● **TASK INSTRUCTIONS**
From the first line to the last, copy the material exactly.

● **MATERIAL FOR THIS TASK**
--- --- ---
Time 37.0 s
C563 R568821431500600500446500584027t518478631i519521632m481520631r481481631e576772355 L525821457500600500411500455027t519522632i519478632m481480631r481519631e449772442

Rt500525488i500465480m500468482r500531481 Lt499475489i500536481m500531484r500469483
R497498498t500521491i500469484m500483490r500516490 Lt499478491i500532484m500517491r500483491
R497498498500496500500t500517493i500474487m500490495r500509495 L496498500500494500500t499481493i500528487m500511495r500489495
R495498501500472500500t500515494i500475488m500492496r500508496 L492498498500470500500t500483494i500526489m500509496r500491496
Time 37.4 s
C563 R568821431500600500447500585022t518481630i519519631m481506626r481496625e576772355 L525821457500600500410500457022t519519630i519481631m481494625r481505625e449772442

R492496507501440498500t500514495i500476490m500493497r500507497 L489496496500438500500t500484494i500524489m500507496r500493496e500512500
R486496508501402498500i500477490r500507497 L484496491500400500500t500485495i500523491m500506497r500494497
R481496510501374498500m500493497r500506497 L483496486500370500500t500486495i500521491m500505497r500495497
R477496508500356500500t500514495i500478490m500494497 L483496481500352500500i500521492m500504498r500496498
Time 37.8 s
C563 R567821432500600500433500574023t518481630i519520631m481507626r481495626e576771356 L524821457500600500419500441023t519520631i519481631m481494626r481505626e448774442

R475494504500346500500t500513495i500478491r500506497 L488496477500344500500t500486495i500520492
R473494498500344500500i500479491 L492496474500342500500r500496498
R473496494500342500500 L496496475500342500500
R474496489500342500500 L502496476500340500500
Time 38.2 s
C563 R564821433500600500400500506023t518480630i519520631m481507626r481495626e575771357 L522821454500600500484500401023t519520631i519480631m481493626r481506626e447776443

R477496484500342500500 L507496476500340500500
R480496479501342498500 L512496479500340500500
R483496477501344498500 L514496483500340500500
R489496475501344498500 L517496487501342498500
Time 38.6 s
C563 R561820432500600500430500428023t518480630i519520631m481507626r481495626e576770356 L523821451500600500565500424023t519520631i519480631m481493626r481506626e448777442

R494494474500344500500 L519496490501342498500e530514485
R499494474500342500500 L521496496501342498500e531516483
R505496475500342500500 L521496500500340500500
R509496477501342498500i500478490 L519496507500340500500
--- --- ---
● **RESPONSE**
Time 37.0 s
C563 R568821431500600500446500584027t518478631i519521632m481520631r481481631e576772355 L525821457500600500411500455027t519522632i519478632m481480631r481519631e449772442

Rt500525488i500465480m500468482r500531481 Lt499475489i500536481m500531484r500469483
R497498498t500521491i500469484m500483490r500516490 Lt499478491i500532484m500517491r500483491
R497498498500496500500t500517493i500474487m500490495r500509495 L496498500500494500500t499481493i500528487m500511495r500489495
R495498501500472500500t500515494i500475488m500492496r500508496 L492498498500470500500t500483494i500526489m500509496r500491496
Time 37.4 s
C563 R568821431500600500447500585022t518481630i519519631m481506626r481496625e576772355 L525821457500600500410500457022t519519630i519481631m481494625r481505625e449772442

R492496507501440498500t500514495i500476490m500493497r500507497 L489496496500438500500t500484494i500524489m500507496r500493496e500512500
R486496508501402498500i500477490r500507497 L484496491500400500500t500485495i500523491m500506497r500494497
R481496510501374498500m500493497r500506497 L483496486500370500500t500486495i500521491m500505497r500495497
R477496508500356500500t500514495i500478490m500494497 L483496481500352500500i500521492m500504498r500496498
Time 37.8 s
C563 R567821432500600500433500574023t518481630i519520631m481507626r481495626e576771356 L524821457500600500419500441023t519520631i519481631m481494626r481505626e448774442

R475494504500346500500t500513495i500478491r500506497 L488496477500344500500t500486495i500520492
R473494498500344500500i500479491 L492496474500342500500r500496498
R473496494500342500500 L496496475500342500500
R474496489500342500500 L502496476500340500500
Time 38.2 s
C563 R564821433500600500400500506023t518480630i519520631m481507626r481495626e575771357 L522821454500600500484500401023t519520631i519480631m481493626r481506626e447776443

R477496484500342500500 L507496476500340500500
R480496479501342498500 L512496479500340500500
R483496477501344498500 L514496483500340500500
R489496475501344498500 L517496487501342498500
Time 38.6 s
C563 R561820432500600500430500428023t518480630i519520631m481507626r481495626e576770356 L523821451500600500565500424023t519520631i519480631m481493626r481506626e448777442

R494494474500344500500 L519496490501342498500e530514485
R499494474500342500500 L521496496501342498500e531516483
R505496475500342500500 L521496500500340500500
R509496477501342498500i500478490 L519496507500340500500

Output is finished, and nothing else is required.